Experimental study of high performance mercury-based triboelectric nanogenerator for low-frequency wave energy harvesting

Abstract

Wave energy is acknowledged as one of the most promising renewable energy sources, effectively developing wave energy conversion technologies might contribute to solving the power shortage dilemma. However, the optimum performance frequency range of current wave energy capture devices does not match the low-frequency ocean kinetic energy. Here, a triboelectric nanogenerator based on liquid mercury (M-TENG) is presented for low-cost and high-power harvesting. The start-up performance of the M-TENG unit is analyzed at low operating frequencies, and discuss the effect of kinematic inputs, structural parameters and materials aspects on output performance. Meanwhile, the sloshing characteristics of mercury in a rectangular unit were calculated by the SST k-ω model, deriving the matching law between mercury volume and electrical output.

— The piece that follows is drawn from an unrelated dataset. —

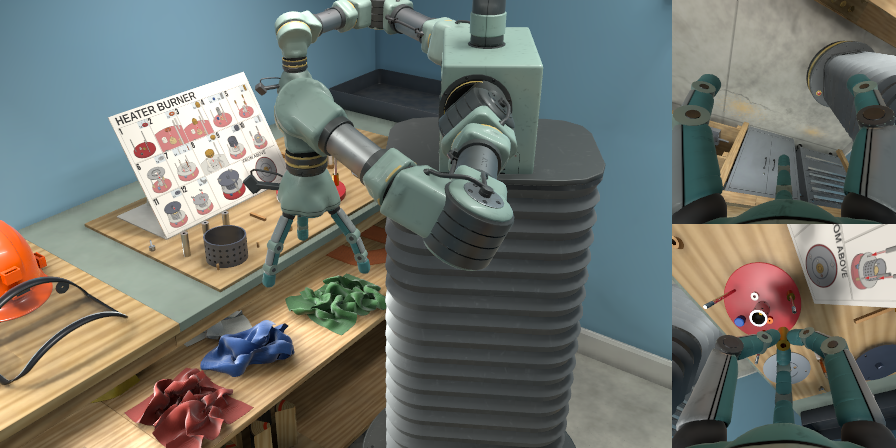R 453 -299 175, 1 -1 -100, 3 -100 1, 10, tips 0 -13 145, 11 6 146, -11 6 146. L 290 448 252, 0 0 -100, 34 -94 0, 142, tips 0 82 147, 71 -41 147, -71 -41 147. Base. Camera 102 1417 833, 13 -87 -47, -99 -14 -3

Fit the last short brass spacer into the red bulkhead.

Furthermore, 18-unit integrated M-TENG produce a peak power output of 4.57 mW, the mercury with its unique physical properties generates higher transferred charge density up to 35.84 mC/m3, sufficient to light 270 commercial LEDs at 1.00 Hz. The relatively high volumetric power density provides a realistic self-supply technological solution for renewable energy harvesting and guarantees the widespread use of milliwatt power equipment in the marine industry.